Die Schlüsselregion für den europäischen Nationalismus waren Osteuropa und der Balkan, wo unter anderem Polen, die drei baltischen Staaten, die Tschechoslowakei, das Königreich der Serben, Kroaten und Slowenen entstanden. Der Nationalismus widersprach jedoch in hohem Maße der ethnischen Zusammensetzung dieser Region Europas, in der viele verschiedene Nationalitäten und Ethnien manchmal in Spannung miteinander lebten. Schließlich entstanden interne Konflikte, die sich aus der neuen Selbstbestimmung der nationalen Mehrheiten ergaben, aus unzufriedenen Minderheiten, die die Herrschaft der Nachbarn bevorzugten.

Die Mythen von Sieg und Misserfolg

Der deutsche Kommandant Erich Ludendorff erlitt einen Nervenzusammenbruch, bevor er einen Waffenstillstand forderte, um den Krieg zu beenden. Als er sich erholte und die Bedingungen entdeckte, bestand er darauf, dass Deutschland sie ablehnte und behauptete, die Armee könne weiter kämpfen. Aber die neue Zivilregierung setzte sich gegen ihn durch, da es nach dem Zustandekommen des Friedens keine Möglichkeit gab, die Armee weiter zu bekämpfen. Die zivilen Führer, die Ludendorff beherrschten, wurden sowohl für die Armee als auch für Ludendorff selbst zu Sündenböcken.

So begann am Ende des Krieges der Mythos, dass die ungeschlagene deutsche Armee von Liberalen, Sozialisten und Juden "in den Rücken gestochen" wurde, die die Weimarer Republik beschädigt und den Aufstieg Hitlers angeheizt hatten. Dieser Mythos kam direkt von Ludendorff, der die Zivilbevölkerung für den Herbst vorbereitet hatte. Italien erhielt nicht so viel Land, wie es in Geheimabkommen versprochen worden war, und italienische Rechte nutzten dies aus, um sich über einen "verstümmelten Frieden" zu beklagen.

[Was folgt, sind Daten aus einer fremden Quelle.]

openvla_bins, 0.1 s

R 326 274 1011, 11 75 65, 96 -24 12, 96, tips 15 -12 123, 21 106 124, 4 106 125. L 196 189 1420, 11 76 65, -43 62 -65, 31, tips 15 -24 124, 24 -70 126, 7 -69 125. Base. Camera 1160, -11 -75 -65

Im Gegensatz dazu wurden in Großbritannien die Erfolge von 1918, die zum Teil von ihren Soldaten errungen worden waren, zunehmend ignoriert, um den Krieg und den gesamten Krieg als blutige Katastrophe zu betrachten. Dies wirkte sich auf ihre Reaktion auf internationale Ereignisse in den 1920er und 1930er Jahren aus. Die Politik der Beschwichtigung ist wohl aus der Asche des Ersten Weltkrieges entstanden.

Der größte Verlust: Eine "verlorene Generation"

Zwar ist es nicht unbedingt richtig, dass eine ganze Generation verloren gegangen ist - und einige Historiker haben sich über den Tod von acht Millionen Menschen während des Ersten Weltkriegs beklagt -, was vielleicht einer von acht Kämpfern war. In den meisten Großmächten war es schwierig, jemanden zu finden, der niemanden durch den Krieg verloren hatte. Viele andere Menschen waren so schwer verwundet oder erschüttert, dass sie sich selbst töteten, und diese Verluste spiegeln sich nicht in den Zahlen wider.